それはこのカバーを付けた書店員の愛情を踏みにじるものであり、ひいては中身が分からないからこそ購入に至る人間への機会損失と見て間違いはなかろう。
一体誰がこのような野暮極まりない決めつけをしたのかは定かではないが、失策と言わざるを得ない。


文庫Xは文庫Xとして売るべきだったのだ。


無論異論は認める。中身が分かってこそ購入に至るというのは道理だ。

だがしかし、たまにはこういう遊び心が満載な本があっても良いのではなかろうか。それも小売店の在庫処分たる「福袋」とは違い、純粋にオススメしたい本を自分の言葉を用いて推してくるこの姿勢には原作者への敬意と本への愛情がよく見えるではないか。
そういった形に購入者たる私も応えたいと思うし、書店員が本気で勧める本というイメージが更に増幅され、否応にも期待が高まるのである。そして面白いのである。

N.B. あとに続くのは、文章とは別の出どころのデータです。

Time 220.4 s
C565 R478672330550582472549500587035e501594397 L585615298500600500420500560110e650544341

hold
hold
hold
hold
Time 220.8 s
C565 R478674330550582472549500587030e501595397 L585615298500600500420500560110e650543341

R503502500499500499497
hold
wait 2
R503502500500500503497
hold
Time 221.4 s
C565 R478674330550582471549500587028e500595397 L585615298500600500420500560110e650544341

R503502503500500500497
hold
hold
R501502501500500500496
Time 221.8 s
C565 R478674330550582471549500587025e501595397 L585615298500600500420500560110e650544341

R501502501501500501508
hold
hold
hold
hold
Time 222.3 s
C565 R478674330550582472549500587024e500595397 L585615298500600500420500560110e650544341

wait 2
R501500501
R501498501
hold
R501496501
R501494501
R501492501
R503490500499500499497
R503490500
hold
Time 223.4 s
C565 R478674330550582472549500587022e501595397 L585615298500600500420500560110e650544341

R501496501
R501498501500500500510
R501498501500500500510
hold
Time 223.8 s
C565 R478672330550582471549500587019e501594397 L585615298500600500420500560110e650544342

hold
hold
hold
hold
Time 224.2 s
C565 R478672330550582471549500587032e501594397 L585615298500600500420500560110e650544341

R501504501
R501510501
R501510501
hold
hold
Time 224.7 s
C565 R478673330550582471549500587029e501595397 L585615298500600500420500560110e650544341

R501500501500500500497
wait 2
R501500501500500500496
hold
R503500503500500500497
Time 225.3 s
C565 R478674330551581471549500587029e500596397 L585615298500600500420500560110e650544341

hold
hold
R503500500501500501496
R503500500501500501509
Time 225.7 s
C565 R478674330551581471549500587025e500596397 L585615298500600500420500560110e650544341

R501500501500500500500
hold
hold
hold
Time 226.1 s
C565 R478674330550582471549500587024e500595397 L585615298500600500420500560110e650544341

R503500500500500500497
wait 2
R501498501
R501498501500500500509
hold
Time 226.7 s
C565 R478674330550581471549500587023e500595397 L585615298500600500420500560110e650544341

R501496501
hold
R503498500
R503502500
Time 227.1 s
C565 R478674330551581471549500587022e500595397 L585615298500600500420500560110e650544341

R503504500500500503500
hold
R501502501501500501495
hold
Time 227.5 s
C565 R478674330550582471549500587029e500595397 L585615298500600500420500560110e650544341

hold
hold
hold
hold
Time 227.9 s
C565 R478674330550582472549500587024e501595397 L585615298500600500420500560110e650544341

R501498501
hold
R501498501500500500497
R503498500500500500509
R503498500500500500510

こうした試みはもっとあっていい。そして今度こそ買わなければ分からない中身にしてもらいたい。
SNSが発達しても決して毎回ネットでネタバレされるわけでないことは去年のシン・ゴジラ映画レビューで明らかになった。
あとはその流れ。ある意味では完璧に空気を読むということがどれだけできるかだ。今後も期待している。

アニメの評判を聞いてから幼女戦記を買ったminami5741でした。